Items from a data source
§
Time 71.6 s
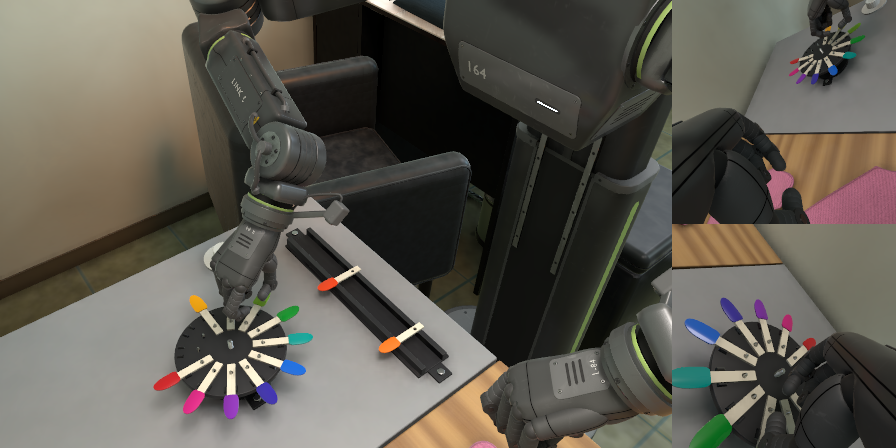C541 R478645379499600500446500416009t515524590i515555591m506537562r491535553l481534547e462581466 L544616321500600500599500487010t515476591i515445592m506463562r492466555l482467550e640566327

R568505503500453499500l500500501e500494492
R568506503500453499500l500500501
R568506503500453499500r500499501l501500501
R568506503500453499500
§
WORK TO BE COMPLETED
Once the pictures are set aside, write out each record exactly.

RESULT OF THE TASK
Time 71.6 s
C541 R478645379499600500446500416009t515524590i515555591m506537562r491535553l481534547e462581466 L544616321500600500599500487010t515476591i515445592m506463562r492466555l482467550e640566327

R568505503500453499500l500500501e500494492
R568506503500453499500l500500501
R568506503500453499500r500499501l501500501
R568506503500453499500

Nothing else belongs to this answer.